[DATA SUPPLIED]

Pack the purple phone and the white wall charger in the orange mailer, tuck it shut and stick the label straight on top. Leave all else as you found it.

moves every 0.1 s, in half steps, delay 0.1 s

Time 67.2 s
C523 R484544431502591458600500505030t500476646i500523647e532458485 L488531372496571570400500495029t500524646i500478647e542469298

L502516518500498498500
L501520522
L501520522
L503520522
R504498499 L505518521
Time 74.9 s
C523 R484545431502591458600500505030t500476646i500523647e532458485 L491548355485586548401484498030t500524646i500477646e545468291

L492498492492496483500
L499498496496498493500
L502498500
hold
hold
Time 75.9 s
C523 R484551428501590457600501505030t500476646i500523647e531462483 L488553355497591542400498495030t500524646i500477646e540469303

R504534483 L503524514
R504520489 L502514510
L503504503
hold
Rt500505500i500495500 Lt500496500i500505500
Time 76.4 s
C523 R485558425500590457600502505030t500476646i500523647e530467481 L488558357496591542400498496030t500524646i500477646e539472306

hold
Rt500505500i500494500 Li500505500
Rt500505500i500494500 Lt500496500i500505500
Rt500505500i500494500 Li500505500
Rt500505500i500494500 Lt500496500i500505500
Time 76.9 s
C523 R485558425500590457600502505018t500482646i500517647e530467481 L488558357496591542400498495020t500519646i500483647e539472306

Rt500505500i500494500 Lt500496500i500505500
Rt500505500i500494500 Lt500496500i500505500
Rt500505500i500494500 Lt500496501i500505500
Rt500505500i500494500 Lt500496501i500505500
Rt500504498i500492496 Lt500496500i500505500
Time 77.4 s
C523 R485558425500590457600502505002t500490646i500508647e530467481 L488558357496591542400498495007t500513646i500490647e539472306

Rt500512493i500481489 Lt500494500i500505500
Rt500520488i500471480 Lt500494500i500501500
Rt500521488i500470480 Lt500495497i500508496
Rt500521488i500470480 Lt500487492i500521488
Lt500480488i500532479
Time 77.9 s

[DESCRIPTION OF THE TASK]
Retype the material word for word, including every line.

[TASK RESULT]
Pack the purple phone and the white wall charger in the orange mailer, tuck it shut and stick the label straight on top. Leave all else as you found it.

moves every 0.1 s, in half steps, delay 0.1 s

Time 67.2 s
C523 R484544431502591458600500505030t500476646i500523647e532458485 L488531372496571570400500495029t500524646i500478647e542469298

L502516518500498498500
L501520522
L501520522
L503520522
R504498499 L505518521
Time 74.9 s
C523 R484545431502591458600500505030t500476646i500523647e532458485 L491548355485586548401484498030t500524646i500477646e545468291

L492498492492496483500
L499498496496498493500
L502498500
hold
hold
Time 75.9 s
C523 R484551428501590457600501505030t500476646i500523647e531462483 L488553355497591542400498495030t500524646i500477646e540469303

R504534483 L503524514
R504520489 L502514510
L503504503
hold
Rt500505500i500495500 Lt500496500i500505500
Time 76.4 s
C523 R485558425500590457600502505030t500476646i500523647e530467481 L488558357496591542400498496030t500524646i500477646e539472306

hold
Rt500505500i500494500 Li500505500
Rt500505500i500494500 Lt500496500i500505500
Rt500505500i500494500 Li500505500
Rt500505500i500494500 Lt500496500i500505500
Time 76.9 s
C523 R485558425500590457600502505018t500482646i500517647e530467481 L488558357496591542400498495020t500519646i500483647e539472306

Rt500505500i500494500 Lt500496500i500505500
Rt500505500i500494500 Lt500496500i500505500
Rt500505500i500494500 Lt500496501i500505500
Rt500505500i500494500 Lt500496501i500505500
Rt500504498i500492496 Lt500496500i500505500
Time 77.4 s
C523 R485558425500590457600502505002t500490646i500508647e530467481 L488558357496591542400498495007t500513646i500490647e539472306

Rt500512493i500481489 Lt500494500i500505500
Rt500520488i500471480 Lt500494500i500501500
Rt500521488i500470480 Lt500495497i500508496
Rt500521488i500470480 Lt500487492i500521488
Lt500480488i500532479
Time 77.9 s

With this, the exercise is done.